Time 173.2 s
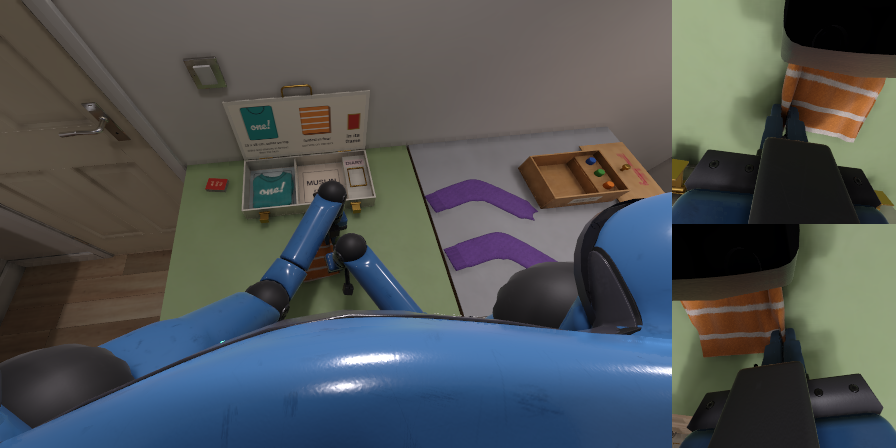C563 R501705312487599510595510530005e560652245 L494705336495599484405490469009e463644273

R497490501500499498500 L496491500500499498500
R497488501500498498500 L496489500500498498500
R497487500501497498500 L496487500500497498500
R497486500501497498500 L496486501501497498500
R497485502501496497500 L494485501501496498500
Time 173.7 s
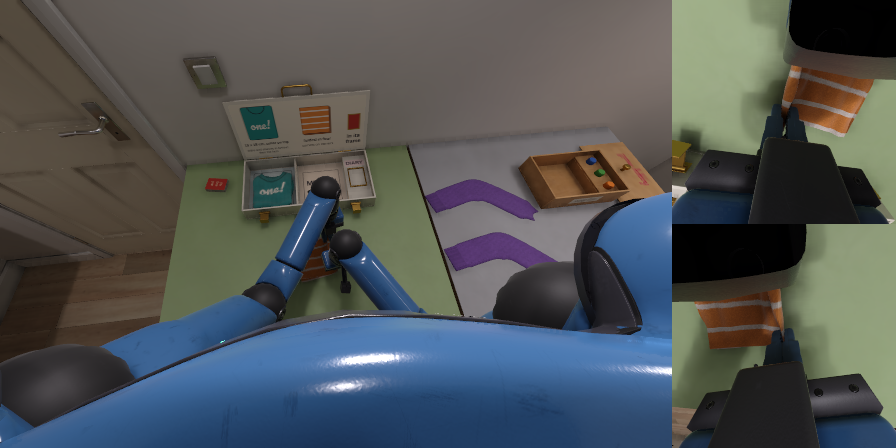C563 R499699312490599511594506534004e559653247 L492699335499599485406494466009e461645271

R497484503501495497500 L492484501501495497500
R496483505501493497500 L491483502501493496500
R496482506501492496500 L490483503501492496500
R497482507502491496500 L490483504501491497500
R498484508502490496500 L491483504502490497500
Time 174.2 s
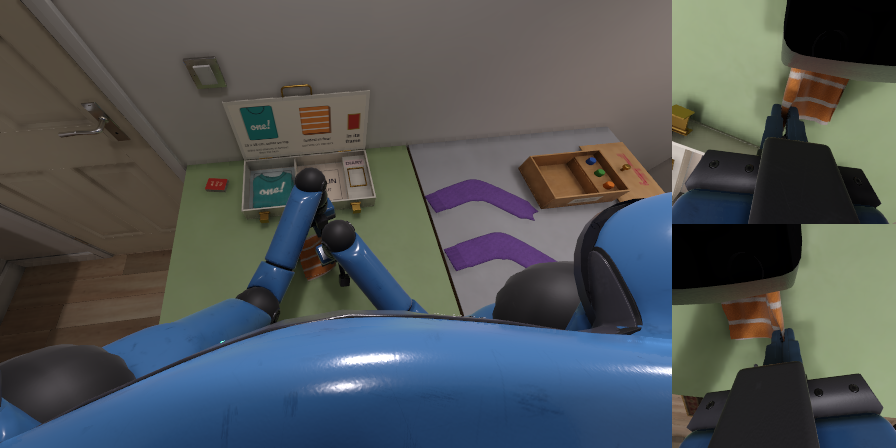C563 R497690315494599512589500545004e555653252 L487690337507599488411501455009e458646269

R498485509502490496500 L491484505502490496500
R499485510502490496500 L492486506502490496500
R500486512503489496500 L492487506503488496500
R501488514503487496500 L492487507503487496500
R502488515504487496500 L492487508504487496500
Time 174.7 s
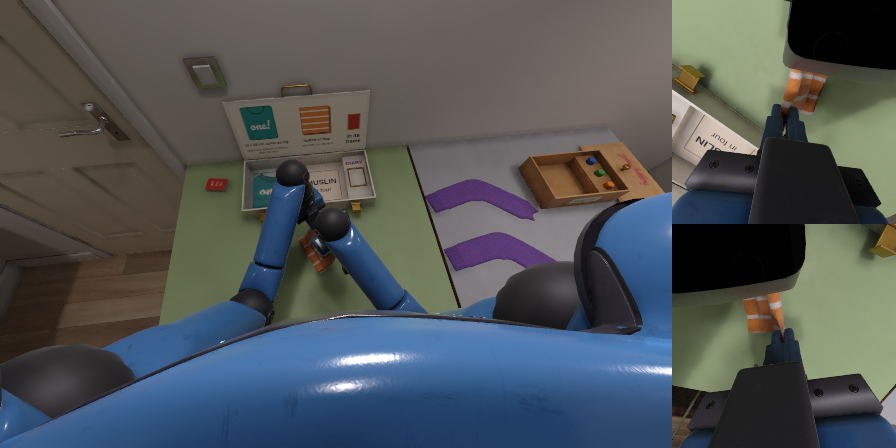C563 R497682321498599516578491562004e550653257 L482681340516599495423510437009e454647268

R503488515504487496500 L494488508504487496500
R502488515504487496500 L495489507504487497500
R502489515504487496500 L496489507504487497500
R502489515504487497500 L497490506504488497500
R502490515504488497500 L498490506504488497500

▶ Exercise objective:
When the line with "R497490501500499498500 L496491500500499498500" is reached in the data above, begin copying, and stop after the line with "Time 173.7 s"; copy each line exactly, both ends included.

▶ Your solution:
R497490501500499498500 L496491500500499498500
R497488501500498498500 L496489500500498498500
R497487500501497498500 L496487500500497498500
R497486500501497498500 L496486501501497498500
R497485502501496497500 L494485501501496498500
Time 173.7 s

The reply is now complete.